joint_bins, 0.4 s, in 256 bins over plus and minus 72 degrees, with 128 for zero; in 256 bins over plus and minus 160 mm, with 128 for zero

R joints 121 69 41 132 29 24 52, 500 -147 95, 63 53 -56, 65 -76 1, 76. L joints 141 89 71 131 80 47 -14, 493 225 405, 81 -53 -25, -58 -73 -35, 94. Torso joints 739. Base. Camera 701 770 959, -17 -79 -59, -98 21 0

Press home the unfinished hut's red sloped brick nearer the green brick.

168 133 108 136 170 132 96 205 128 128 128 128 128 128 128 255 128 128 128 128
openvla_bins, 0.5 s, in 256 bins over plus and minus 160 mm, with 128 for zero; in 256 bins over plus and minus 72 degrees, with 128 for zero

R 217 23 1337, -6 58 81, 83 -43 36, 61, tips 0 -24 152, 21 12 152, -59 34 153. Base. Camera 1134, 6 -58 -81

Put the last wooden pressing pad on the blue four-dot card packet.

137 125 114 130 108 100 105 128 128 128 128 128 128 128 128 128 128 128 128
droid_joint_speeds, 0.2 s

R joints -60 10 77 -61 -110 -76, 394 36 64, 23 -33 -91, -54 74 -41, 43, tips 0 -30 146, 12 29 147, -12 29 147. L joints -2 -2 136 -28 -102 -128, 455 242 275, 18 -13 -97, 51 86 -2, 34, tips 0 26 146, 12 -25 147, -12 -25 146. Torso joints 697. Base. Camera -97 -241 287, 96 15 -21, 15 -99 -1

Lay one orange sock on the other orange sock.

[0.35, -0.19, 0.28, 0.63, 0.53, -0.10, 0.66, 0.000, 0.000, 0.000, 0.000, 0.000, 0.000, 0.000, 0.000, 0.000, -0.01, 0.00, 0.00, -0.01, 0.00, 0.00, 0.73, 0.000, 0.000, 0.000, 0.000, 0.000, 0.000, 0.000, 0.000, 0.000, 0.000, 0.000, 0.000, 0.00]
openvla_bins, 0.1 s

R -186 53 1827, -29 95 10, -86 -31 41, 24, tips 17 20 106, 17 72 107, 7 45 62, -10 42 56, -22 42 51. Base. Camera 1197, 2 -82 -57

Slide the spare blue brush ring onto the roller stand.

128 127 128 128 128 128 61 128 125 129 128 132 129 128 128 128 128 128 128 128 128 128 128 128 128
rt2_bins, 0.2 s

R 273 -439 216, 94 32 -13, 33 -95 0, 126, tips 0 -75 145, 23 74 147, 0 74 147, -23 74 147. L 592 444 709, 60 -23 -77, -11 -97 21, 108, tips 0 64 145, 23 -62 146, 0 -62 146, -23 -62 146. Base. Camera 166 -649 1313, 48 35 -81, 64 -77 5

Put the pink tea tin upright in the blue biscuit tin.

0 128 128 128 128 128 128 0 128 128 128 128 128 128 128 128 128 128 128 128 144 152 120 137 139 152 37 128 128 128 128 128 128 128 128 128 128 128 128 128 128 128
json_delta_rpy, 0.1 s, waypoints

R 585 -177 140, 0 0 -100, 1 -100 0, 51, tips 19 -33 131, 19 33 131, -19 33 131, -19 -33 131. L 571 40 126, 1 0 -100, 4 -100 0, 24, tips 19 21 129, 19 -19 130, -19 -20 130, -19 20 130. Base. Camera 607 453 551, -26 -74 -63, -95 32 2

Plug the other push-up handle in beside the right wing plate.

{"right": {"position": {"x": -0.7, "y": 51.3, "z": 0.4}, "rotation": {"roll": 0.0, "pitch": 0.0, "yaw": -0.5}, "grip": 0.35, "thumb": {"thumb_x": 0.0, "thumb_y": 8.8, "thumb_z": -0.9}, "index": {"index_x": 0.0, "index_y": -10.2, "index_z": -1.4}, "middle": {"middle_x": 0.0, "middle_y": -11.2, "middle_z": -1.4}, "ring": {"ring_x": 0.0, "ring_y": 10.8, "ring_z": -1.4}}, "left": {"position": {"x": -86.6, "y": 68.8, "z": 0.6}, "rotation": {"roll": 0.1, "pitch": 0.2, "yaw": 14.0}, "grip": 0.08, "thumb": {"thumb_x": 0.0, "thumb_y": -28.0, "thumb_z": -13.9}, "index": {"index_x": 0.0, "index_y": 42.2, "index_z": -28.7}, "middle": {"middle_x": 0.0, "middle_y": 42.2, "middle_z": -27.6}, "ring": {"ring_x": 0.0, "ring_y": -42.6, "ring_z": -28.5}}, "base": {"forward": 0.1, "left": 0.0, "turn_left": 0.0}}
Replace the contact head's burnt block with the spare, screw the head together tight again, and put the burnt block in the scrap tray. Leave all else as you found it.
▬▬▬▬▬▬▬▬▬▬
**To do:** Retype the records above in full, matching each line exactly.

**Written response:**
joint_bins, 0.4 s, in 256 bins over plus and minus 72 degrees, with 128 for zero; in 256 bins over plus and minus 160 mm, with 128 for zero

R joints 121 69 41 132 29 24 52, 500 -147 95, 63 53 -56, 65 -76 1, 76. L joints 141 89 71 131 80 47 -14, 493 225 405, 81 -53 -25, -58 -73 -35, 94. Torso joints 739. Base. Camera 701 770 959, -17 -79 -59, -98 21 0

Press home the unfinished hut's red sloped brick nearer the green brick.

168 133 108 136 170 132 96 205 128 128 128 128 128 128 128 255 128 128 128 128
openvla_bins, 0.5 s, in 256 bins over plus and minus 160 mm, with 128 for zero; in 256 bins over plus and minus 72 degrees, with 128 for zero

R 217 23 1337, -6 58 81, 83 -43 36, 61, tips 0 -24 152, 21 12 152, -59 34 153. Base. Camera 1134, 6 -58 -81

Put the last wooden pressing pad on the blue four-dot card packet.

137 125 114 130 108 100 105 128 128 128 128 128 128 128 128 128 128 128 128
droid_joint_speeds, 0.2 s

R joints -60 10 77 -61 -110 -76, 394 36 64, 23 -33 -91, -54 74 -41, 43, tips 0 -30 146, 12 29 147, -12 29 147. L joints -2 -2 136 -28 -102 -128, 455 242 275, 18 -13 -97, 51 86 -2, 34, tips 0 26 146, 12 -25 147, -12 -25 146. Torso joints 697. Base. Camera -97 -241 287, 96 15 -21, 15 -99 -1

Lay one orange sock on the other orange sock.

[0.35, -0.19, 0.28, 0.63, 0.53, -0.10, 0.66, 0.000, 0.000, 0.000, 0.000, 0.000, 0.000, 0.000, 0.000, 0.000, -0.01, 0.00, 0.00, -0.01, 0.00, 0.00, 0.73, 0.000, 0.000, 0.000, 0.000, 0.000, 0.000, 0.000, 0.000, 0.000, 0.000, 0.000, 0.000, 0.00]
openvla_bins, 0.1 s

R -186 53 1827, -29 95 10, -86 -31 41, 24, tips 17 20 106, 17 72 107, 7 45 62, -10 42 56, -22 42 51. Base. Camera 1197, 2 -82 -57

Slide the spare blue brush ring onto the roller stand.

128 127 128 128 128 128 61 128 125 129 128 132 129 128 128 128 128 128 128 128 128 128 128 128 128
rt2_bins, 0.2 s

R 273 -439 216, 94 32 -13, 33 -95 0, 126, tips 0 -75 145, 23 74 147, 0 74 147, -23 74 147. L 592 444 709, 60 -23 -77, -11 -97 21, 108, tips 0 64 145, 23 -62 146, 0 -62 146, -23 -62 146. Base. Camera 166 -649 1313, 48 35 -81, 64 -77 5

Put the pink tea tin upright in the blue biscuit tin.

0 128 128 128 128 128 128 0 128 128 128 128 128 128 128 128 128 128 128 128 144 152 120 137 139 152 37 128 128 128 128 128 128 128 128 128 128 128 128 128 128 128
json_delta_rpy, 0.1 s, waypoints

R 585 -177 140, 0 0 -100, 1 -100 0, 51, tips 19 -33 131, 19 33 131, -19 33 131, -19 -33 131. L 571 40 126, 1 0 -100, 4 -100 0, 24, tips 19 21 129, 19 -19 130, -19 -20 130, -19 20 130. Base. Camera 607 453 551, -26 -74 -63, -95 32 2

Plug the other push-up handle in beside the right wing plate.

{"right": {"position": {"x": -0.7, "y": 51.3, "z": 0.4}, "rotation": {"roll": 0.0, "pitch": 0.0, "yaw": -0.5}, "grip": 0.35, "thumb": {"thumb_x": 0.0, "thumb_y": 8.8, "thumb_z": -0.9}, "index": {"index_x": 0.0, "index_y": -10.2, "index_z": -1.4}, "middle": {"middle_x": 0.0, "middle_y": -11.2, "middle_z": -1.4}, "ring": {"ring_x": 0.0, "ring_y": 10.8, "ring_z": -1.4}}, "left": {"position": {"x": -86.6, "y": 68.8, "z": 0.6}, "rotation": {"roll": 0.1, "pitch": 0.2, "yaw": 14.0}, "grip": 0.08, "thumb": {"thumb_x": 0.0, "thumb_y": -28.0, "thumb_z": -13.9}, "index": {"index_x": 0.0, "index_y": 42.2, "index_z": -28.7}, "middle": {"middle_x": 0.0, "middle_y": 42.2, "middle_z": -27.6}, "ring": {"ring_x": 0.0, "ring_y": -42.6, "ring_z": -28.5}}, "base": {"forward": 0.1, "left": 0.0, "turn_left": 0.0}}
Replace the contact head's burnt block with the spare, screw the head together tight again, and put the burnt block in the scrap tray. Leave all else as you found it.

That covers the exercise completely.